Extremism? What can be more extreme than God raising Jesus from the dead after the world has done its worst to him? Supposing the power of that event were to be released into the world, into local communities, into ordinary lives, here and now? What might that look like?

We don't know, of course. That's the point. But I do know this. As our politicians go round the tracks this way and that, fudging and dodging and hedging their bets, and as our culture lurches through the sneers and the whims of postmodernity, it looks as though we all know we need new creation but nobody knows where to find it. Easter offers an answer so striking that most mock at it and even the churches often don't know what to do with it. Forget the eggs and the bunnies. Read the story again, say your prayers, and watch for surprises.
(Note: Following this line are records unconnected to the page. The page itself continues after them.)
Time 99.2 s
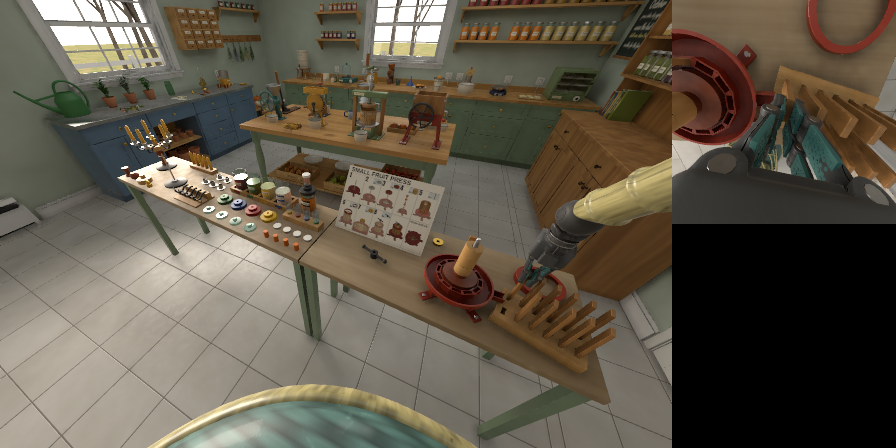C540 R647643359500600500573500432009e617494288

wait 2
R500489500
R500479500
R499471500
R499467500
The Rt Rev Dr Tom Wright is Bishop of Durham.

From the Guardian

    O God, most glorious, most bountiful, accept, we humbly beseech thee, our praises and thanksgivings for thy holy Catholic Church, the mother of us all who bear the name of Christ; for the faith which it hath conveyed in safety to our time, and the mercies by which it hath enlarged and comforted the souls of men; for the virtues which it hath established upon earth, and the holy lives by which it glorifieth both the world and thee; to whom, O blessed Trinity (+), be ascribed all honour, might, majesty and dominion, now and for ever. Amen.